Les colons l’ignoraient, mais leurs maladies complétaient leur attirail de la colonisation : esclavagisme, évangélisme, servage, terreur, tueries, massacres, déplacements forcées de peuples entiers, corruption, assignations systémiques à la déculturation, batailles militairement disproportionnées, j’en passe et des pires. Contre les virus que les Européens leur transmettaient, les premiers habitants des Amériques furent acculés à la dispersion. Elle-même avantage stratégique primordial dans la conquête du continent par les assaillants blancs. Ça ne vous rappelle rien ?
Cet holocauste qui ne dit pas son nom, le premier sans doute de cette ampleur (rarement si ce n’est jamais atteinte depuis), fut aussi le début de la fin de l’espace naturel. Avec l’Australie (et quelques portions d’Afrique et d’Asie), les Amériques étaient à ce moment-là le seul continent non-urbanisé et de loin le territoire naturel intouché le plus étendu. En conséquence, les indigènes exterminés emportaient avec eux une manière aujourd’hui perdue d’habiter le monde. Cette normalisation urbaine a duré des siècles pour s’établir enfin en société du spectacle, de la consommation et du contrôle dans un monde industriel, technologique et impérialiste.

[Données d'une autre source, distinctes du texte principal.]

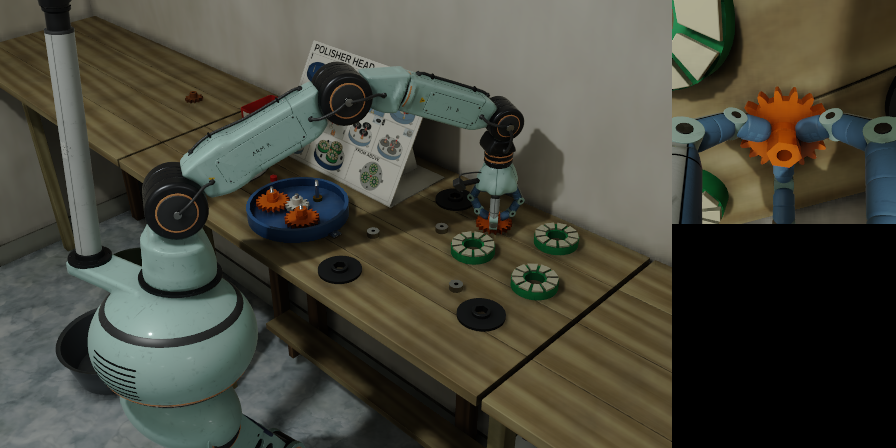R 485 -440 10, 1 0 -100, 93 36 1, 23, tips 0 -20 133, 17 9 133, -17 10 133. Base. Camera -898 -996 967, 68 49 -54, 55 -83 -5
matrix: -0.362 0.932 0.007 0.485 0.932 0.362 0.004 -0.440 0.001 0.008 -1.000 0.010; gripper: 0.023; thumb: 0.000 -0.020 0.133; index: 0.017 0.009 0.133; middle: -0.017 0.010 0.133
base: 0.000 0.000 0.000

Quant à la pandémie actuelle, elle préfigure une société du code dans une ère artificielle, celle de l’homo-clicus. Ne vous y méprenez pas, le capitalisme n’est pas à l’arrêt par effet de propagation du SARS-CoV-2, les substitutions se suivent et se ressemblent. En cours, l’avènement précipité et accéléré du post-capitalisme (ici le terme indique une forme plus évoluée, non un dépassement) : après la généralisation de l’urbanité, généralisation de la virtualité ; annihilation du politique et de l’intime à la faveur du data et de l’algorithme ; remplacement du vivant par l’I.A., de l’énergie fossile par la nanotechnologie et de la colonisation de la terre par la conquête de l’espace.